Девчонки еще помялись, Береника даже вцепилась в подол, нещадно терзая кружевной передник тонкими пальчиками, но потом Алиенора все-таки решилась:
– А кто такая леди Бастельеро?
– Что? – растерялся Аластор, не сразу сообразив, что речь об Айлин – о ком же еще? И тут же спохватился: – Это… очень хорошая леди. Храбрая, верная и добрая. А… что?
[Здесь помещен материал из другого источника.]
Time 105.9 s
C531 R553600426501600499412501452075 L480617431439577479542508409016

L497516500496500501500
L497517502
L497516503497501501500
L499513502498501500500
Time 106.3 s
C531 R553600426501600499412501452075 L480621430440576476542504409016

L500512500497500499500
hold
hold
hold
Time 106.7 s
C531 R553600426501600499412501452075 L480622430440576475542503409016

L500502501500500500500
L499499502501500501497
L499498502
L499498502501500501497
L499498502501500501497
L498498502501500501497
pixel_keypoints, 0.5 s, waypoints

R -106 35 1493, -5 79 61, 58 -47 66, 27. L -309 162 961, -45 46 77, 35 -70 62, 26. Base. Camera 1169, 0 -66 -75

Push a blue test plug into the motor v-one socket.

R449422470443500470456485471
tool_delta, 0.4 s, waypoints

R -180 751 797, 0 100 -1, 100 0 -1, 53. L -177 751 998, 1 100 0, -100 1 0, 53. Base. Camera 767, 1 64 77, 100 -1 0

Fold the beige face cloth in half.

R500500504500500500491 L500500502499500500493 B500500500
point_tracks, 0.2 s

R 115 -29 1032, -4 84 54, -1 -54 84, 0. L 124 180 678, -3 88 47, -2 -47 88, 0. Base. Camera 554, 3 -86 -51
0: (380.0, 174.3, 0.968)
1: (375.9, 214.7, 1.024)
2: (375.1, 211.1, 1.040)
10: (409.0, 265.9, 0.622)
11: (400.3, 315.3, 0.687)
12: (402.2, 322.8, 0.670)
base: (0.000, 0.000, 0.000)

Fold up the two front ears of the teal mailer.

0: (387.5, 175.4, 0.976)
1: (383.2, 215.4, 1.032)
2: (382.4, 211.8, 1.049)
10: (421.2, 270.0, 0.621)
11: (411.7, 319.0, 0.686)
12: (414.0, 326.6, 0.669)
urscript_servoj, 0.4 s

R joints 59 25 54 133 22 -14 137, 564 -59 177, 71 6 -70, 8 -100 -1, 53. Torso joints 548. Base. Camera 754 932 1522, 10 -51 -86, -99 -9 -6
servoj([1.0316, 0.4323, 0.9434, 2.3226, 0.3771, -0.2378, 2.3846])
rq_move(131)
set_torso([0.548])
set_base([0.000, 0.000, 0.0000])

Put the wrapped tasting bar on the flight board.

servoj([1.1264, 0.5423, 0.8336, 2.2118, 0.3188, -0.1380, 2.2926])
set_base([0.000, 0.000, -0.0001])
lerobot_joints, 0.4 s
Алиенора взглянула на него с явным сомнением, но потом все-таки решилась:
– А фрейлины маменьки сказали, что она бесстыжая мерзавка. – И заторопилась, глядя на Аластора умоляюще, в то время как на глаза Береники снова навернулись слезы и уже прочертили по щекам светлую блестящую дорожку. – Мы не хотели подслушивать, честное слово! Мы… просто играли в прятки в саду! Они думали, что мы не слышим, и говорили, что леди Бастельеро вчера ночью приезжала во дворец. И что матушка может умереть, а эта леди… что она заберет тебя… вас, ваше величество… И ты не будешь больше нас любить, потому что у вас будут свои дети… братец… то есть простите, ваше величество… Совсем другие дети, не от маменьки! Потому что маменька больше не может иметь детей, и ты… вы ее разлюбите! Даже если она не умрет, все равно разлюбите. А если ее, значит, и нас тоже! А леди Бастельеро нарочно приехала, чтобы вы теперь любили только ее. Братец Аластор! Ваше величество! Вы же… не разлюбите нас с маменькой?! Не отошлете в Итлию?!